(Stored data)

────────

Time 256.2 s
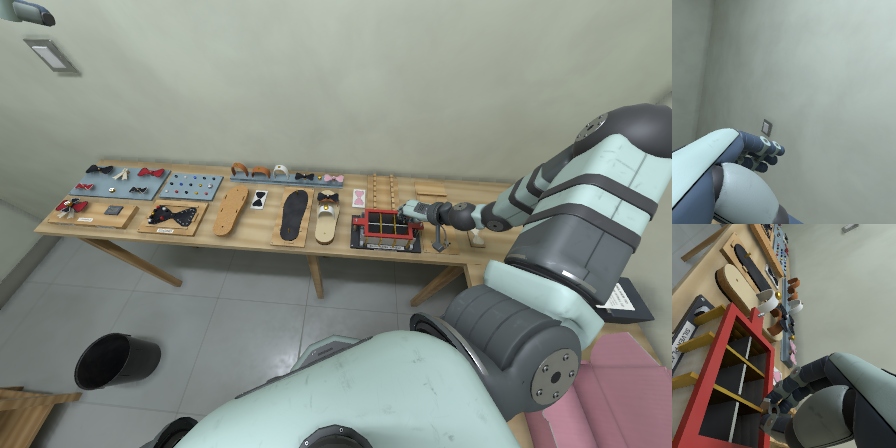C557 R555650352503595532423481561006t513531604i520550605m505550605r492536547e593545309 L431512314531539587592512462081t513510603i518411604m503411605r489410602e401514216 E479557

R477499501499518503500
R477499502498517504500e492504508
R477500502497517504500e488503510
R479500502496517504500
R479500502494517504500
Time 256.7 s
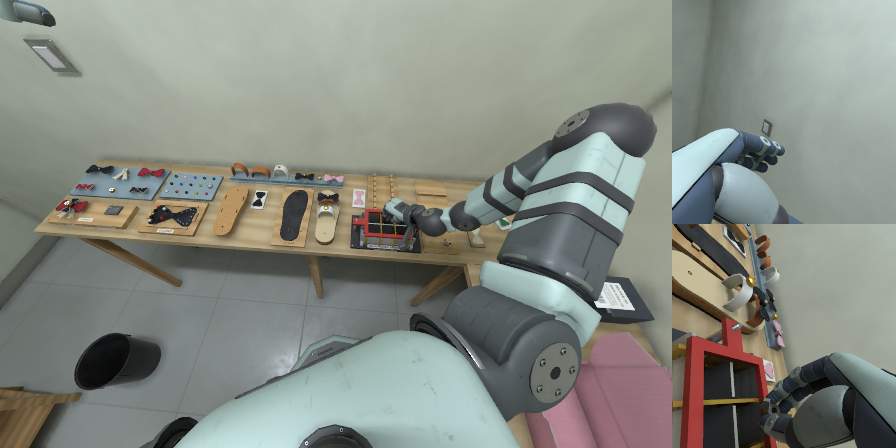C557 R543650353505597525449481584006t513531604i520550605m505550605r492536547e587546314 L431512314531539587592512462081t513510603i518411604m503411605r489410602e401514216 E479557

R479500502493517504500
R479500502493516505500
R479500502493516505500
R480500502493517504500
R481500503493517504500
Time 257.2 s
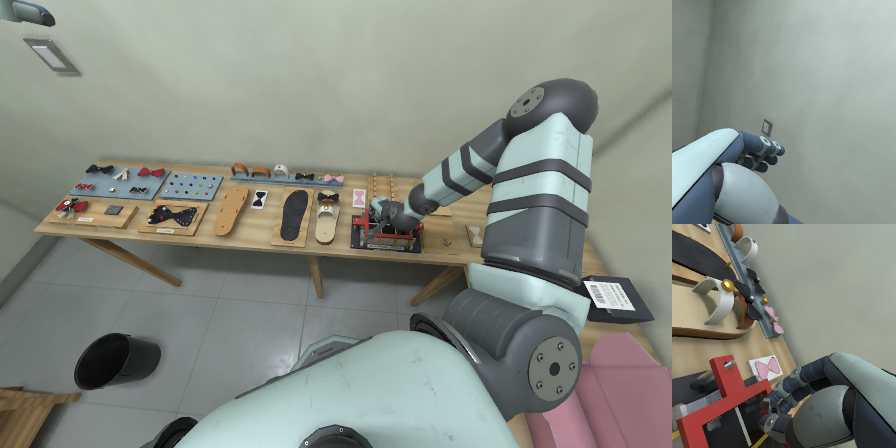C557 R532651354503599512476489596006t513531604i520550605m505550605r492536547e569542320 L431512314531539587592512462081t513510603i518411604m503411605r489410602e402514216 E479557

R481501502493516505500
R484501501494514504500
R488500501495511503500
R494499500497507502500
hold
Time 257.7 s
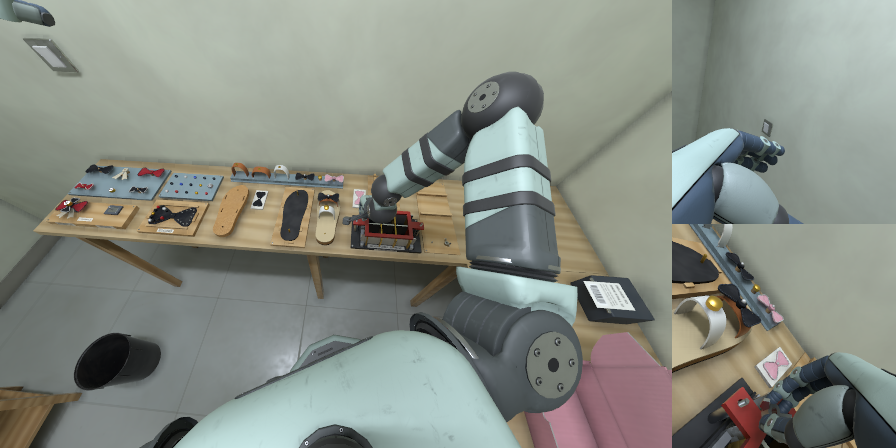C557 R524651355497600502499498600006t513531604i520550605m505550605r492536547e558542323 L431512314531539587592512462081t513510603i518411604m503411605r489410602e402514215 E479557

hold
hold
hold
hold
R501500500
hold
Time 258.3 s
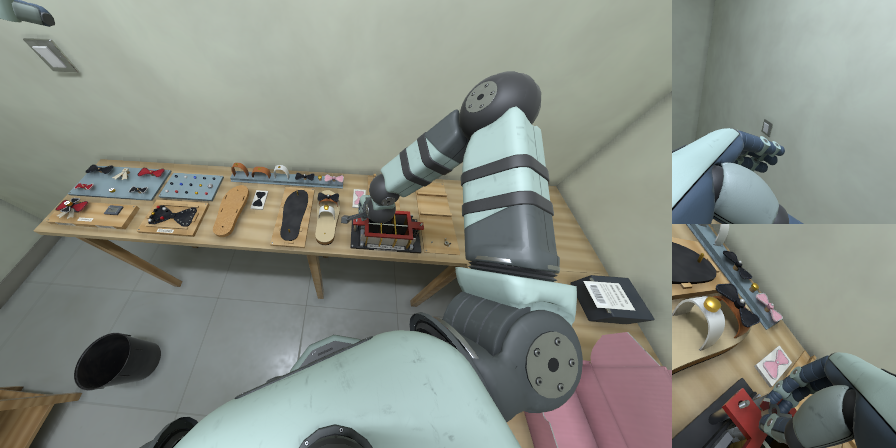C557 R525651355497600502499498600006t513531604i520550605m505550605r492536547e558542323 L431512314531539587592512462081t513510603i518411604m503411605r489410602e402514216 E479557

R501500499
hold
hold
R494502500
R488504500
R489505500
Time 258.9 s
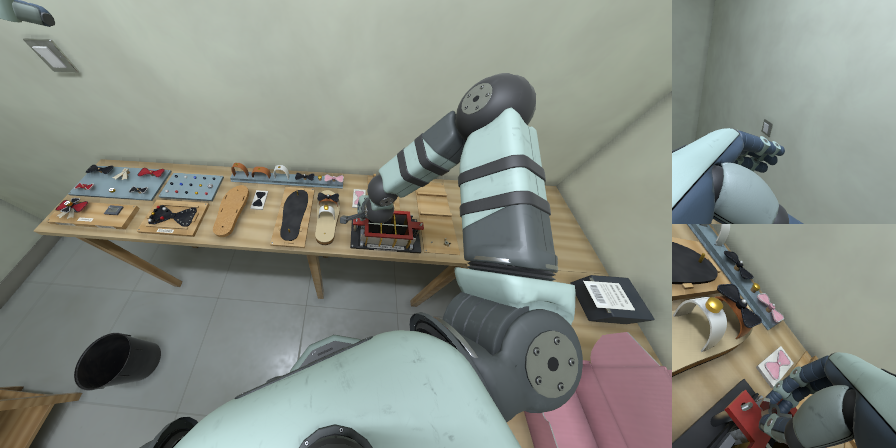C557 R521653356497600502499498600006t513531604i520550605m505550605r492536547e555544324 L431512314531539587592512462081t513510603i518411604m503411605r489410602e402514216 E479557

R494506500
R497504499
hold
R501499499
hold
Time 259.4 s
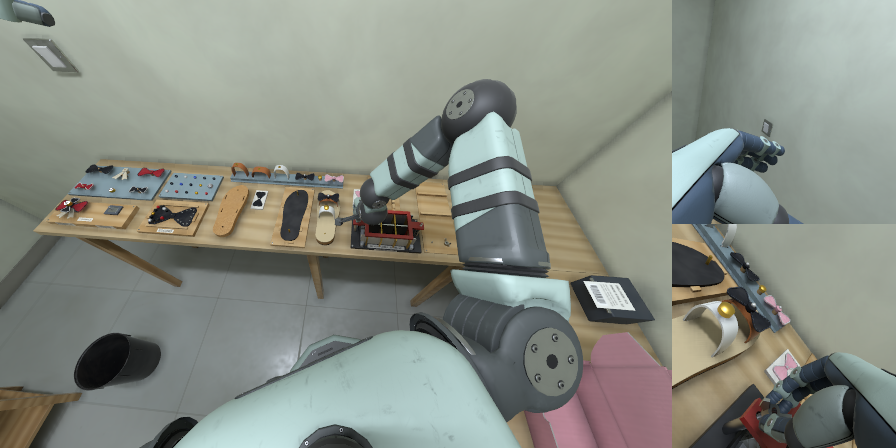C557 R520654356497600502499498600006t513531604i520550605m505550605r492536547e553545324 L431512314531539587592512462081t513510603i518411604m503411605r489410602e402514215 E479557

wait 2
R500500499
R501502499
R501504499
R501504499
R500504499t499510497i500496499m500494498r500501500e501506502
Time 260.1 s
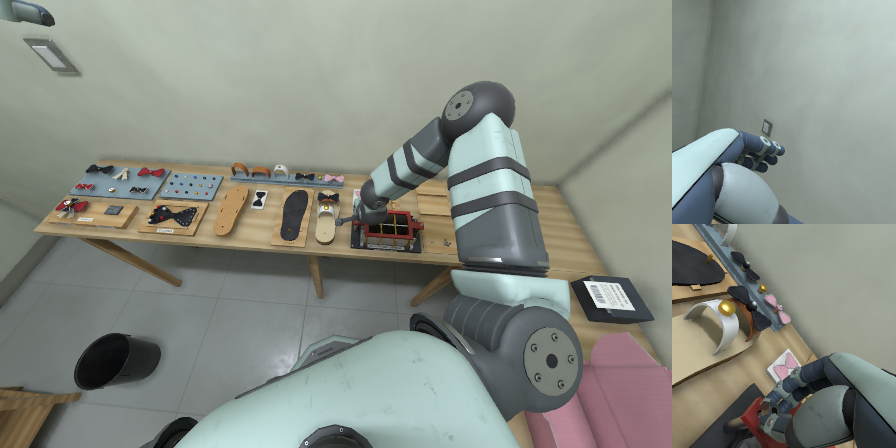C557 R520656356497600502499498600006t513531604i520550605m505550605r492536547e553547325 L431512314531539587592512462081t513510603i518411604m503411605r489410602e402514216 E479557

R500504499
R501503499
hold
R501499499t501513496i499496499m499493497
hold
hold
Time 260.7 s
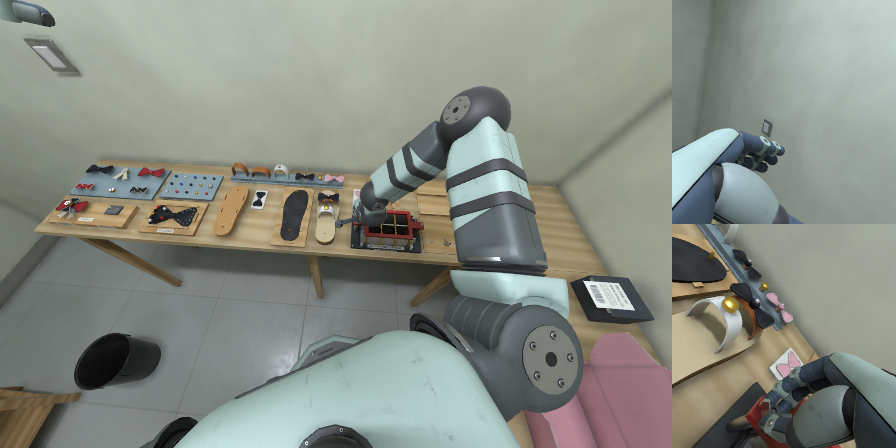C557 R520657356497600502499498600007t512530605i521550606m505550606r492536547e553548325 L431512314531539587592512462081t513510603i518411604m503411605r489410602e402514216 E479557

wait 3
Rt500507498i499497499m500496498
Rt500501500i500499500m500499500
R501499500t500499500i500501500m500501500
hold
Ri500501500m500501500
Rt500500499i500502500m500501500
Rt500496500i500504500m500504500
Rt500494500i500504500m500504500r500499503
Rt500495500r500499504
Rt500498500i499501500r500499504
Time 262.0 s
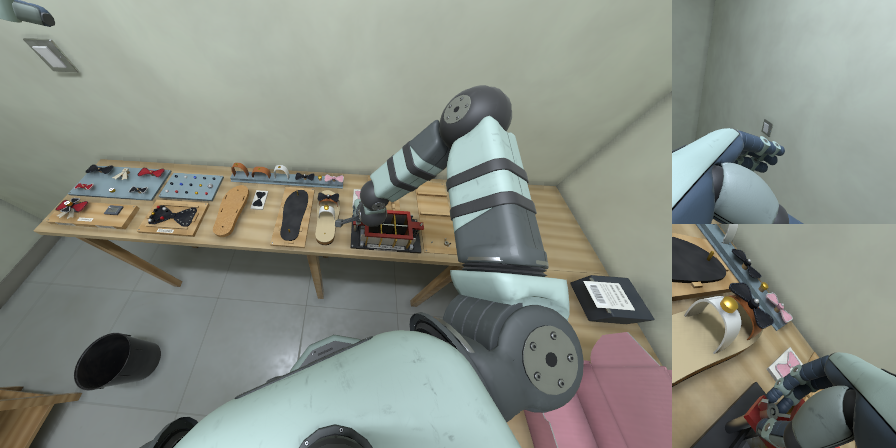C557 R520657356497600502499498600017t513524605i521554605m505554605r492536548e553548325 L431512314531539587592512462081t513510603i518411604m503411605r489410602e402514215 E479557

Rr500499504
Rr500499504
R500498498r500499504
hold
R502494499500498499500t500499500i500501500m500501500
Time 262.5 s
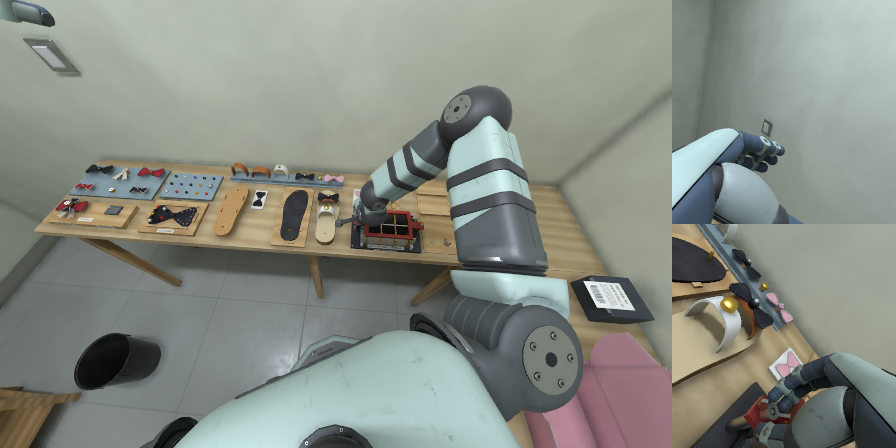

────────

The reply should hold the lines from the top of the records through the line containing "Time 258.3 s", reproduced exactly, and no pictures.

Time 256.2 s
C557 R555650352503595532423481561006t513531604i520550605m505550605r492536547e593545309 L431512314531539587592512462081t513510603i518411604m503411605r489410602e401514216 E479557

R477499501499518503500
R477499502498517504500e492504508
R477500502497517504500e488503510
R479500502496517504500
R479500502494517504500
Time 256.7 s
C557 R543650353505597525449481584006t513531604i520550605m505550605r492536547e587546314 L431512314531539587592512462081t513510603i518411604m503411605r489410602e401514216 E479557

R479500502493517504500
R479500502493516505500
R479500502493516505500
R480500502493517504500
R481500503493517504500
Time 257.2 s
C557 R532651354503599512476489596006t513531604i520550605m505550605r492536547e569542320 L431512314531539587592512462081t513510603i518411604m503411605r489410602e402514216 E479557

R481501502493516505500
R484501501494514504500
R488500501495511503500
R494499500497507502500
hold
Time 257.7 s
C557 R524651355497600502499498600006t513531604i520550605m505550605r492536547e558542323 L431512314531539587592512462081t513510603i518411604m503411605r489410602e402514215 E479557

hold
hold
hold
hold
R501500500
hold
Time 258.3 s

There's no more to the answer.